Oh yeah, and it runs on the brand spankin’ new RP2350B!
V5 is a significant redesign of the original Jumperless. Having a few hundred people out there using Jumperless, sharing ideas, and writing their own apps gave us a list of things to improve and inspired us to make getting a circuit from your brain into hardware feel even more like actual magic.
Once the fundamentals were battle tested, we were able to add some even crazier new stuff like:
Jumperless V5 was designed to work even without a computer. Anything you could do over the serial terminal interface can be done on the board itself, using the clickwheel, probe, and LEDs under the breadboard. All your projects are saved as human-readable text files, on its 16 MB of built-in flash storage, so you can always just plug it in and pick up where you left off.

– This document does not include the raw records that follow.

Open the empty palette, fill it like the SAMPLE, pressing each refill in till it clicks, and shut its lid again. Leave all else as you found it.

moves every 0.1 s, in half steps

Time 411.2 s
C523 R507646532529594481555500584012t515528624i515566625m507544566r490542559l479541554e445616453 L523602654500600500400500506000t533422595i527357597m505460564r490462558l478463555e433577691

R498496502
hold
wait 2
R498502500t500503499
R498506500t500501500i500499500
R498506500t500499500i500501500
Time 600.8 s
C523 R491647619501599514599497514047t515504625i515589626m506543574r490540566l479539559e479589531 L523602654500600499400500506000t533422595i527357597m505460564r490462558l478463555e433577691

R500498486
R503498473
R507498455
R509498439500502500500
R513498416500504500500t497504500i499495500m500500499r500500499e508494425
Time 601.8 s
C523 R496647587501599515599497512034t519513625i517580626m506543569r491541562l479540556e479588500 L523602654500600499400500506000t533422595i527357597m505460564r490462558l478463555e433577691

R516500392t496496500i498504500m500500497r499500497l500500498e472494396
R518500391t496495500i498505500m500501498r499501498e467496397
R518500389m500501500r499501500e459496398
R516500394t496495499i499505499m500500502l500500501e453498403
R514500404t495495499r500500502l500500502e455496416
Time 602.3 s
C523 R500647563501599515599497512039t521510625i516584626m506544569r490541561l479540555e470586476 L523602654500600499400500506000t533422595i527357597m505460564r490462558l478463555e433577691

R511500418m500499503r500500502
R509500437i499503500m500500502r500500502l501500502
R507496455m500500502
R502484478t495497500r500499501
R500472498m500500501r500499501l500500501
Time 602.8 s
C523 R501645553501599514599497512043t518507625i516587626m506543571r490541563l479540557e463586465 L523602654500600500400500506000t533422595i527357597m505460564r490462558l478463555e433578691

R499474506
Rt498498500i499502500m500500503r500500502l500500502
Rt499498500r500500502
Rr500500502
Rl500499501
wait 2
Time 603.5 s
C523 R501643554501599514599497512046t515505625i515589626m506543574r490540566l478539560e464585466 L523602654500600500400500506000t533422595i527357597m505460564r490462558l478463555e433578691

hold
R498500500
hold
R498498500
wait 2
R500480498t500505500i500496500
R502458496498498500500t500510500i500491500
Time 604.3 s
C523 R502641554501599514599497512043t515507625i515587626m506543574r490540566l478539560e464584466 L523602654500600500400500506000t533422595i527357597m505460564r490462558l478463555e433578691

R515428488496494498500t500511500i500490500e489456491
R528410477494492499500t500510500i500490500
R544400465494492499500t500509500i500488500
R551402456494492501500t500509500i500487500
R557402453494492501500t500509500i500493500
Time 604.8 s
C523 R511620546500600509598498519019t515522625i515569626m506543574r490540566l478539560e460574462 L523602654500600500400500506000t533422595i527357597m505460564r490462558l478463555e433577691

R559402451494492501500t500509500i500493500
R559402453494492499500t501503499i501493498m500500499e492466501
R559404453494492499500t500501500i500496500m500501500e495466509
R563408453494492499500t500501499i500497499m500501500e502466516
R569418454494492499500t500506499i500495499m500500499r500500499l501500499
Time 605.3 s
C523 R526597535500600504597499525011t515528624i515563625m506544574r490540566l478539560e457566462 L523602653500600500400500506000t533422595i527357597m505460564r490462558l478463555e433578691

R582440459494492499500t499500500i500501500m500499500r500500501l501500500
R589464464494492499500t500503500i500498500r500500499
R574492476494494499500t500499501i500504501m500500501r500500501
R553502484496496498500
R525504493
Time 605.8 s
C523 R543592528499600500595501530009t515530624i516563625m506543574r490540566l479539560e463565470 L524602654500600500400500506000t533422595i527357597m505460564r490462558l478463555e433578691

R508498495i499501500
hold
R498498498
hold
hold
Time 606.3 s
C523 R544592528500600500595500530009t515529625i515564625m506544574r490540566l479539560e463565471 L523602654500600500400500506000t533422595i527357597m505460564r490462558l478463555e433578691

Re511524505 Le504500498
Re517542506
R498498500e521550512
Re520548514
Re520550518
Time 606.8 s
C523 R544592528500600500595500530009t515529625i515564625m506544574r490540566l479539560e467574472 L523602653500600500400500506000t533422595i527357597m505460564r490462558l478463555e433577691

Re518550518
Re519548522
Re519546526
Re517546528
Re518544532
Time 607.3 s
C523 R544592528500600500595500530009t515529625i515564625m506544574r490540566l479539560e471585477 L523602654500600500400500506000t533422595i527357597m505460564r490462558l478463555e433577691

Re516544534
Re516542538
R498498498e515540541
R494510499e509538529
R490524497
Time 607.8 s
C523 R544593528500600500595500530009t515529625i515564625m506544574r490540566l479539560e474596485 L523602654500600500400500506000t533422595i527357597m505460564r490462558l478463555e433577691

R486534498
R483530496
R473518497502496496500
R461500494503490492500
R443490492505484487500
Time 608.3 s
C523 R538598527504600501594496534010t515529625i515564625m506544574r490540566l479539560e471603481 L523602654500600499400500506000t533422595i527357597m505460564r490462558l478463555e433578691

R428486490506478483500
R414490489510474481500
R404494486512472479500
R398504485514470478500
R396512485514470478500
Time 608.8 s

What’s the fun of having software-defined jumpers if we’re just gonna use them like regular meatspace wires? The power of the shiny new RP2350B means all the housekeeping stuff runs on a single core, leaving the other core free to run a Python interpreter with a built-in module to control everything with simple calls.
So you can write programs like:
jumperless.setTopRail(5.00)
jumperless.connect(top_rail, row_3)
jumperless.connect(gnd, row_7)
jumperless.uartSetup('tx':row_5, 'rx':row_6, 'baud':9600)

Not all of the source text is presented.